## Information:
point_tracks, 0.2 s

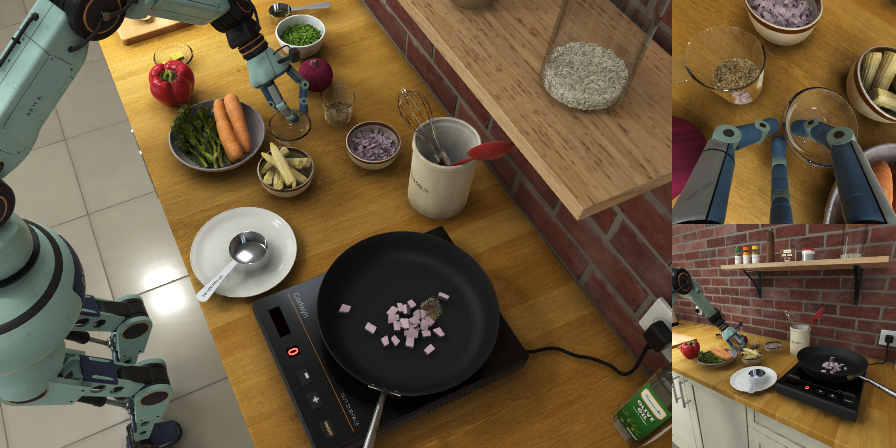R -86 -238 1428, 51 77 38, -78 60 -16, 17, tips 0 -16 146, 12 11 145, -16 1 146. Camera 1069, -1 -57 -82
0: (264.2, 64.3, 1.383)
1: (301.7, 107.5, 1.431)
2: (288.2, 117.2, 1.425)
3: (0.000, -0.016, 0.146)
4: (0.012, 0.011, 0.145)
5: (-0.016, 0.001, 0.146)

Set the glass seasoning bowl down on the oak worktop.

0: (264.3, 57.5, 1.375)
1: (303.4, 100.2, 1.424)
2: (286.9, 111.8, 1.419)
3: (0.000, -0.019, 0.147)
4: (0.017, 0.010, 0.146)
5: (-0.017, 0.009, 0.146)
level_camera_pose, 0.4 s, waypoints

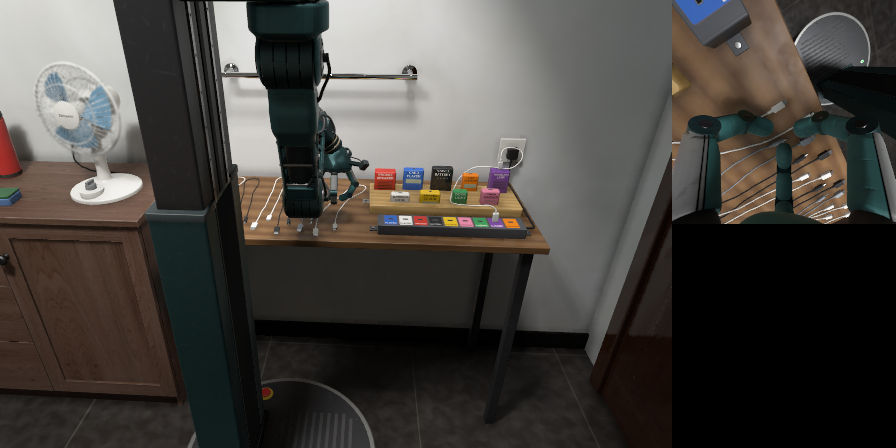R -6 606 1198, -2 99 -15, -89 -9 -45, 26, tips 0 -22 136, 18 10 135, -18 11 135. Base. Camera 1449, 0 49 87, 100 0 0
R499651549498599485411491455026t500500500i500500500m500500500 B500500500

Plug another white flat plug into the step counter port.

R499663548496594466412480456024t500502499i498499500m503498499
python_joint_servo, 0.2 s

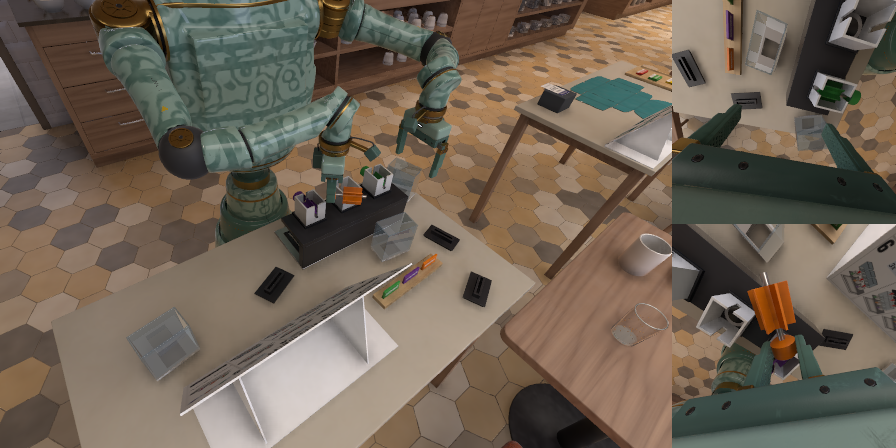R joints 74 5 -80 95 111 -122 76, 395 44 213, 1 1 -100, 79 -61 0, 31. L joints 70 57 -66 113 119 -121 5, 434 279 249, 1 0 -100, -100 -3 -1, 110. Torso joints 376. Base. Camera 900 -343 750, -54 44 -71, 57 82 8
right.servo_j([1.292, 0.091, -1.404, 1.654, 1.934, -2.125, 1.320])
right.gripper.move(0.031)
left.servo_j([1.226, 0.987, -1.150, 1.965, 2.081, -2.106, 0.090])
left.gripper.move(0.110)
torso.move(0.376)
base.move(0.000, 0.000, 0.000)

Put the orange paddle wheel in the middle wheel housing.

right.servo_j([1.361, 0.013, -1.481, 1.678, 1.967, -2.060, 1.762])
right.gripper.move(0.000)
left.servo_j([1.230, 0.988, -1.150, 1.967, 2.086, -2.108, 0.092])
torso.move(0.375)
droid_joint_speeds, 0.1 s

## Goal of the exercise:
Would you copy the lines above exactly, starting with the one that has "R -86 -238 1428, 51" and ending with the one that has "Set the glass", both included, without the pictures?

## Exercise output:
R -86 -238 1428, 51 77 38, -78 60 -16, 17, tips 0 -16 146, 12 11 145, -16 1 146. Camera 1069, -1 -57 -82
0: (264.2, 64.3, 1.383)
1: (301.7, 107.5, 1.431)
2: (288.2, 117.2, 1.425)
3: (0.000, -0.016, 0.146)
4: (0.012, 0.011, 0.145)
5: (-0.016, 0.001, 0.146)

Set the glass seasoning bowl down on the oak worktop.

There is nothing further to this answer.